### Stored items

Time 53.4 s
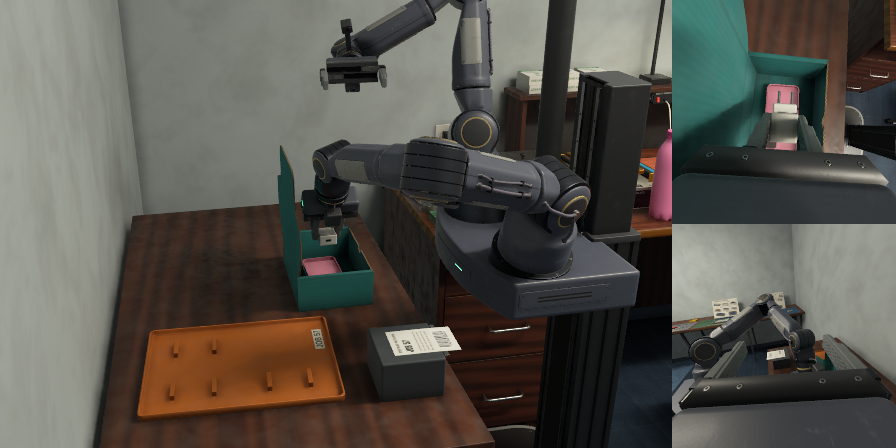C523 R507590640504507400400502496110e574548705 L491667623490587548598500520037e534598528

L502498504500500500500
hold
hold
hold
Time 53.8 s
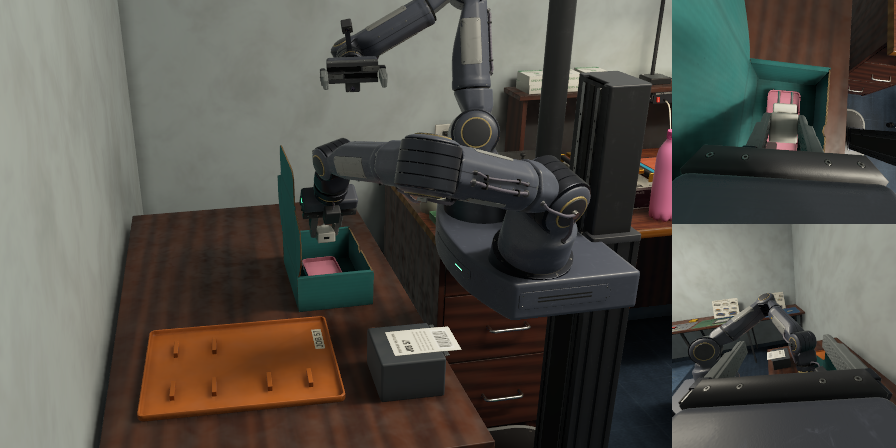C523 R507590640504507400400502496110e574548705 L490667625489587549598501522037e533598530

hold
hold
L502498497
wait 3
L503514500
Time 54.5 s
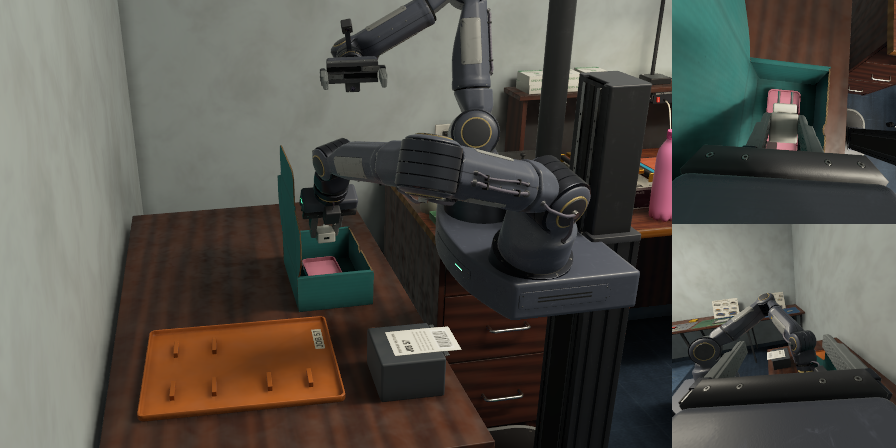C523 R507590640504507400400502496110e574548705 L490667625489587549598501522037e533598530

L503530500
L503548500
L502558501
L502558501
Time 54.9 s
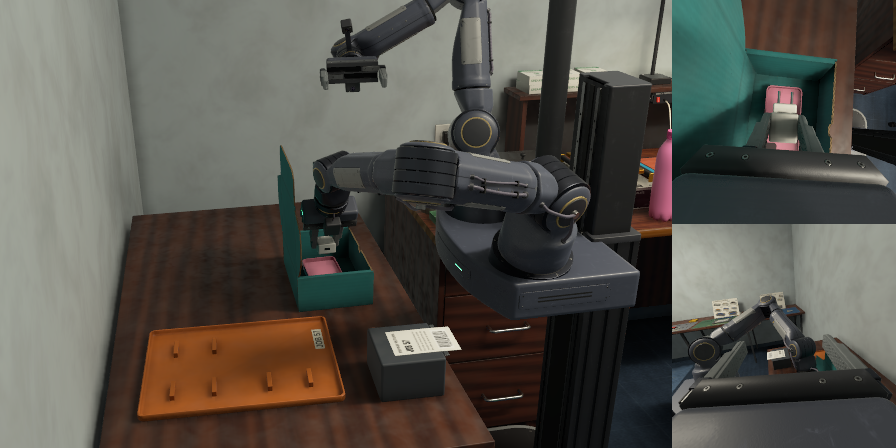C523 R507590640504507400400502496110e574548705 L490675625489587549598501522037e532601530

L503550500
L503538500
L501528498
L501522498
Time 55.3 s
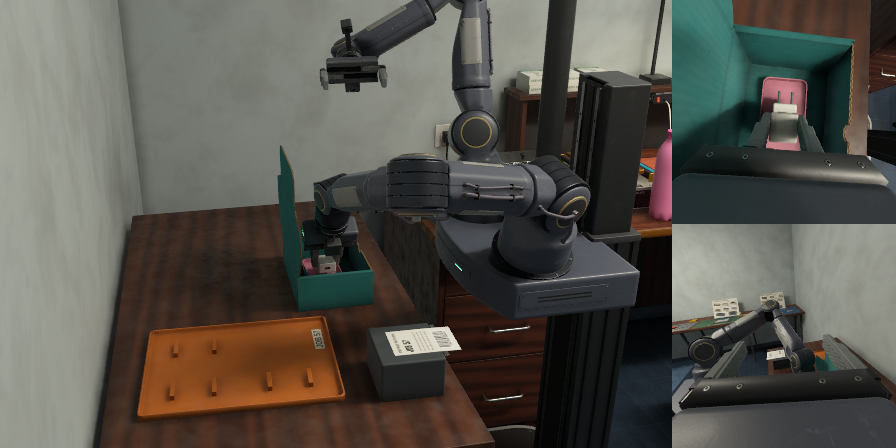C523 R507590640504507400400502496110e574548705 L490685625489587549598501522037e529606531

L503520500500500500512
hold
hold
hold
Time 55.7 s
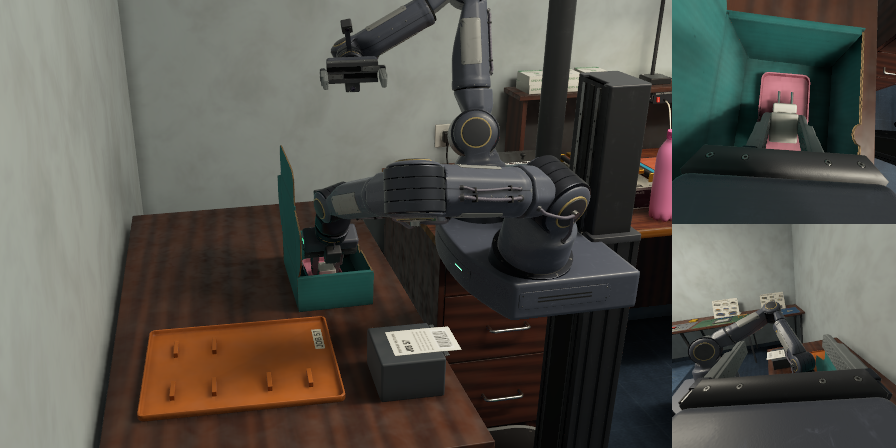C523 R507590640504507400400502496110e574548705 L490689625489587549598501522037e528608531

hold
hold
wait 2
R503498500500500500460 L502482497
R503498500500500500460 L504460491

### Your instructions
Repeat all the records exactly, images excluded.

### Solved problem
Time 53.4 s
C523 R507590640504507400400502496110e574548705 L491667623490587548598500520037e534598528

L502498504500500500500
hold
hold
hold
Time 53.8 s
C523 R507590640504507400400502496110e574548705 L490667625489587549598501522037e533598530

hold
hold
L502498497
wait 3
L503514500
Time 54.5 s
C523 R507590640504507400400502496110e574548705 L490667625489587549598501522037e533598530

L503530500
L503548500
L502558501
L502558501
Time 54.9 s
C523 R507590640504507400400502496110e574548705 L490675625489587549598501522037e532601530

L503550500
L503538500
L501528498
L501522498
Time 55.3 s
C523 R507590640504507400400502496110e574548705 L490685625489587549598501522037e529606531

L503520500500500500512
hold
hold
hold
Time 55.7 s
C523 R507590640504507400400502496110e574548705 L490689625489587549598501522037e528608531

hold
hold
wait 2
R503498500500500500460 L502482497
R503498500500500500460 L504460491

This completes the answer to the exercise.